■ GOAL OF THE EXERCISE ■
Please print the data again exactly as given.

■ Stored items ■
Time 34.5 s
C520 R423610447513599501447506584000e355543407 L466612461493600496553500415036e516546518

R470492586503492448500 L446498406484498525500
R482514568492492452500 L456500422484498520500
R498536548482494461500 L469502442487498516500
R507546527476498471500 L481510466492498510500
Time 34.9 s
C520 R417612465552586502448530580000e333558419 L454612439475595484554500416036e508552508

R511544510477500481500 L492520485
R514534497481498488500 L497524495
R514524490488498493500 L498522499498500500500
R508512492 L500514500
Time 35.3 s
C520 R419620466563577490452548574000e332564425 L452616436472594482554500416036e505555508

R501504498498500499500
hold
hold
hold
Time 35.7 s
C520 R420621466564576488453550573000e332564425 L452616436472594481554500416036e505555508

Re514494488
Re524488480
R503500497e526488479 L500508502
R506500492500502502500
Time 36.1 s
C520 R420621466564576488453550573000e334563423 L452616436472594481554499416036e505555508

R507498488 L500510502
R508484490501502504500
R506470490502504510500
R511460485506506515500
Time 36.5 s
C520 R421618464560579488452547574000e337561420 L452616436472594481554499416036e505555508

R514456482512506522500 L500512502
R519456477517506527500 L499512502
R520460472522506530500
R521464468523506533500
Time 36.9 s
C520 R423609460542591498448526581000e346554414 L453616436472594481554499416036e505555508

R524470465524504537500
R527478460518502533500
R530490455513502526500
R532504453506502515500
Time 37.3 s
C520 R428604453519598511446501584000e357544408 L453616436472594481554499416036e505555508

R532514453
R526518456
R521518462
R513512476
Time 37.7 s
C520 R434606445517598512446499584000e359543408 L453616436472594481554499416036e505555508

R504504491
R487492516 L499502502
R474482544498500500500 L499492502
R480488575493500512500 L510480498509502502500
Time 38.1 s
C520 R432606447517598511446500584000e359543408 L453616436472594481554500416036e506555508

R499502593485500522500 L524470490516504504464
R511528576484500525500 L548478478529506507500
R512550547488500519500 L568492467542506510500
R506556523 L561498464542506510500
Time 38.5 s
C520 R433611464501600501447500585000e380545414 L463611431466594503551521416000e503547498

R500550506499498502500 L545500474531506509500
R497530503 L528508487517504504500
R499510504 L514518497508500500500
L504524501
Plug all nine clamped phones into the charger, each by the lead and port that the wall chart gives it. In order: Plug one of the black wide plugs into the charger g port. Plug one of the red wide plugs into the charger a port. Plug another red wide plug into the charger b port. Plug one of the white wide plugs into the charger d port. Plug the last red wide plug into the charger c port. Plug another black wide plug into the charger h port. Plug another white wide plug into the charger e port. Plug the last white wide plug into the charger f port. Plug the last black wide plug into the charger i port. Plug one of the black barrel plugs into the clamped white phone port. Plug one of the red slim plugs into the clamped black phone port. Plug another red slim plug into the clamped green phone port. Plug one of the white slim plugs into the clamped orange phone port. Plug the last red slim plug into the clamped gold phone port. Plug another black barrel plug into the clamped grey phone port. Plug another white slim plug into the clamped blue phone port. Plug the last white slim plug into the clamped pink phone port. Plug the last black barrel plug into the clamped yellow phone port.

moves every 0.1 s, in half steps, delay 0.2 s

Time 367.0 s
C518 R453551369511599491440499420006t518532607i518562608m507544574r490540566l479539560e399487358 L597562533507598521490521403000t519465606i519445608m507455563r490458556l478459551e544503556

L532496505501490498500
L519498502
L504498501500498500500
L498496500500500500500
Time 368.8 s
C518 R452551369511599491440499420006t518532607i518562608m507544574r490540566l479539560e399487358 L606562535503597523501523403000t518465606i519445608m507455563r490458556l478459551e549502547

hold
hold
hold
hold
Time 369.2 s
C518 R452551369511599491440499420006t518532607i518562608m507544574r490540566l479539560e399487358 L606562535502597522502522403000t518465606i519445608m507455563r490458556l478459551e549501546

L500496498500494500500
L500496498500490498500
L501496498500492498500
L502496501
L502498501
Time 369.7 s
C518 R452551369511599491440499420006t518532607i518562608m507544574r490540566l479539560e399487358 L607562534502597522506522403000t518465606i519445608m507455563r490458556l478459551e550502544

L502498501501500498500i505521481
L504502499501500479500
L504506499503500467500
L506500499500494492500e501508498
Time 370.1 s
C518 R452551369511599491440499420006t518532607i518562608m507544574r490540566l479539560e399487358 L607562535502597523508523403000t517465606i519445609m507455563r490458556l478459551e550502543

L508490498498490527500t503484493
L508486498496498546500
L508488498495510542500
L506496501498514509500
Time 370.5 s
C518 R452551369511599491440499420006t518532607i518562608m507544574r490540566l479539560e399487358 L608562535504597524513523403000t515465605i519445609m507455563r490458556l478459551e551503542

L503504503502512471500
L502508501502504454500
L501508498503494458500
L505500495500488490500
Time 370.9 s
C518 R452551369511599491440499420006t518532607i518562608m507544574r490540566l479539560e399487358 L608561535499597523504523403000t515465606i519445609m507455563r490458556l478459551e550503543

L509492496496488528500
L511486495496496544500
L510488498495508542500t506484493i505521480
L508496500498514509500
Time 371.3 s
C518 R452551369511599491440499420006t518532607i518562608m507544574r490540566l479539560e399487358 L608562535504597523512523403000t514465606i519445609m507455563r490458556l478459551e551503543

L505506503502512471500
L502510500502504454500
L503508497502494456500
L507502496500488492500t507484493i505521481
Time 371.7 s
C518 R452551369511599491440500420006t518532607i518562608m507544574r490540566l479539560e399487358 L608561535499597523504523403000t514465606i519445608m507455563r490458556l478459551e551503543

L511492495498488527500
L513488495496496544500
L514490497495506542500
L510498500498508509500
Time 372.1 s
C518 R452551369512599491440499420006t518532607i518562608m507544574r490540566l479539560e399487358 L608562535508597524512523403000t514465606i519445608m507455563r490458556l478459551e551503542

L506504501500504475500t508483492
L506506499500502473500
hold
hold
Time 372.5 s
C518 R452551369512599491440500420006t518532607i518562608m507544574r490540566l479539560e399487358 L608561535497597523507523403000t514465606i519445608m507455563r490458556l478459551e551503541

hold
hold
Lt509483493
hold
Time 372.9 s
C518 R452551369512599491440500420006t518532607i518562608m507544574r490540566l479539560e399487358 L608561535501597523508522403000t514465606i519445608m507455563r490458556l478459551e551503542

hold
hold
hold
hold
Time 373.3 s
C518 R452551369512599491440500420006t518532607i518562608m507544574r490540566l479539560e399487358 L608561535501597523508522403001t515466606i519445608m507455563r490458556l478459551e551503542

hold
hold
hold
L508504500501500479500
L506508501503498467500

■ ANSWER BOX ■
Time 34.5 s
C520 R423610447513599501447506584000e355543407 L466612461493600496553500415036e516546518

R470492586503492448500 L446498406484498525500
R482514568492492452500 L456500422484498520500
R498536548482494461500 L469502442487498516500
R507546527476498471500 L481510466492498510500
Time 34.9 s
C520 R417612465552586502448530580000e333558419 L454612439475595484554500416036e508552508

R511544510477500481500 L492520485
R514534497481498488500 L497524495
R514524490488498493500 L498522499498500500500
R508512492 L500514500
Time 35.3 s
C520 R419620466563577490452548574000e332564425 L452616436472594482554500416036e505555508

R501504498498500499500
hold
hold
hold
Time 35.7 s
C520 R420621466564576488453550573000e332564425 L452616436472594481554500416036e505555508

Re514494488
Re524488480
R503500497e526488479 L500508502
R506500492500502502500
Time 36.1 s
C520 R420621466564576488453550573000e334563423 L452616436472594481554499416036e505555508

R507498488 L500510502
R508484490501502504500
R506470490502504510500
R511460485506506515500
Time 36.5 s
C520 R421618464560579488452547574000e337561420 L452616436472594481554499416036e505555508

R514456482512506522500 L500512502
R519456477517506527500 L499512502
R520460472522506530500
R521464468523506533500
Time 36.9 s
C520 R423609460542591498448526581000e346554414 L453616436472594481554499416036e505555508

R524470465524504537500
R527478460518502533500
R530490455513502526500
R532504453506502515500
Time 37.3 s
C520 R428604453519598511446501584000e357544408 L453616436472594481554499416036e505555508

R532514453
R526518456
R521518462
R513512476
Time 37.7 s
C520 R434606445517598512446499584000e359543408 L453616436472594481554499416036e505555508

R504504491
R487492516 L499502502
R474482544498500500500 L499492502
R480488575493500512500 L510480498509502502500
Time 38.1 s
C520 R432606447517598511446500584000e359543408 L453616436472594481554500416036e506555508

R499502593485500522500 L524470490516504504464
R511528576484500525500 L548478478529506507500
R512550547488500519500 L568492467542506510500
R506556523 L561498464542506510500
Time 38.5 s
C520 R433611464501600501447500585000e380545414 L463611431466594503551521416000e503547498

R500550506499498502500 L545500474531506509500
R497530503 L528508487517504504500
R499510504 L514518497508500500500
L504524501
Plug all nine clamped phones into the charger, each by the lead and port that the wall chart gives it. In order: Plug one of the black wide plugs into the charger g port. Plug one of the red wide plugs into the charger a port. Plug another red wide plug into the charger b port. Plug one of the white wide plugs into the charger d port. Plug the last red wide plug into the charger c port. Plug another black wide plug into the charger h port. Plug another white wide plug into the charger e port. Plug the last white wide plug into the charger f port. Plug the last black wide plug into the charger i port. Plug one of the black barrel plugs into the clamped white phone port. Plug one of the red slim plugs into the clamped black phone port. Plug another red slim plug into the clamped green phone port. Plug one of the white slim plugs into the clamped orange phone port. Plug the last red slim plug into the clamped gold phone port. Plug another black barrel plug into the clamped grey phone port. Plug another white slim plug into the clamped blue phone port. Plug the last white slim plug into the clamped pink phone port. Plug the last black barrel plug into the clamped yellow phone port.

moves every 0.1 s, in half steps, delay 0.2 s

Time 367.0 s
C518 R453551369511599491440499420006t518532607i518562608m507544574r490540566l479539560e399487358 L597562533507598521490521403000t519465606i519445608m507455563r490458556l478459551e544503556

L532496505501490498500
L519498502
L504498501500498500500
L498496500500500500500
Time 368.8 s
C518 R452551369511599491440499420006t518532607i518562608m507544574r490540566l479539560e399487358 L606562535503597523501523403000t518465606i519445608m507455563r490458556l478459551e549502547

hold
hold
hold
hold
Time 369.2 s
C518 R452551369511599491440499420006t518532607i518562608m507544574r490540566l479539560e399487358 L606562535502597522502522403000t518465606i519445608m507455563r490458556l478459551e549501546

L500496498500494500500
L500496498500490498500
L501496498500492498500
L502496501
L502498501
Time 369.7 s
C518 R452551369511599491440499420006t518532607i518562608m507544574r490540566l479539560e399487358 L607562534502597522506522403000t518465606i519445608m507455563r490458556l478459551e550502544

L502498501501500498500i505521481
L504502499501500479500
L504506499503500467500
L506500499500494492500e501508498
Time 370.1 s
C518 R452551369511599491440499420006t518532607i518562608m507544574r490540566l479539560e399487358 L607562535502597523508523403000t517465606i519445609m507455563r490458556l478459551e550502543

L508490498498490527500t503484493
L508486498496498546500
L508488498495510542500
L506496501498514509500
Time 370.5 s
C518 R452551369511599491440499420006t518532607i518562608m507544574r490540566l479539560e399487358 L608562535504597524513523403000t515465605i519445609m507455563r490458556l478459551e551503542

L503504503502512471500
L502508501502504454500
L501508498503494458500
L505500495500488490500
Time 370.9 s
C518 R452551369511599491440499420006t518532607i518562608m507544574r490540566l479539560e399487358 L608561535499597523504523403000t515465606i519445609m507455563r490458556l478459551e550503543

L509492496496488528500
L511486495496496544500
L510488498495508542500t506484493i505521480
L508496500498514509500
Time 371.3 s
C518 R452551369511599491440499420006t518532607i518562608m507544574r490540566l479539560e399487358 L608562535504597523512523403000t514465606i519445609m507455563r490458556l478459551e551503543

L505506503502512471500
L502510500502504454500
L503508497502494456500
L507502496500488492500t507484493i505521481
Time 371.7 s
C518 R452551369511599491440500420006t518532607i518562608m507544574r490540566l479539560e399487358 L608561535499597523504523403000t514465606i519445608m507455563r490458556l478459551e551503543

L511492495498488527500
L513488495496496544500
L514490497495506542500
L510498500498508509500
Time 372.1 s
C518 R452551369512599491440499420006t518532607i518562608m507544574r490540566l479539560e399487358 L608562535508597524512523403000t514465606i519445608m507455563r490458556l478459551e551503542

L506504501500504475500t508483492
L506506499500502473500
hold
hold
Time 372.5 s
C518 R452551369512599491440500420006t518532607i518562608m507544574r490540566l479539560e399487358 L608561535497597523507523403000t514465606i519445608m507455563r490458556l478459551e551503541

hold
hold
Lt509483493
hold
Time 372.9 s
C518 R452551369512599491440500420006t518532607i518562608m507544574r490540566l479539560e399487358 L608561535501597523508522403000t514465606i519445608m507455563r490458556l478459551e551503542

hold
hold
hold
hold
Time 373.3 s
C518 R452551369512599491440500420006t518532607i518562608m507544574r490540566l479539560e399487358 L608561535501597523508522403001t515466606i519445608m507455563r490458556l478459551e551503542

hold
hold
hold
L508504500501500479500
L506508501503498467500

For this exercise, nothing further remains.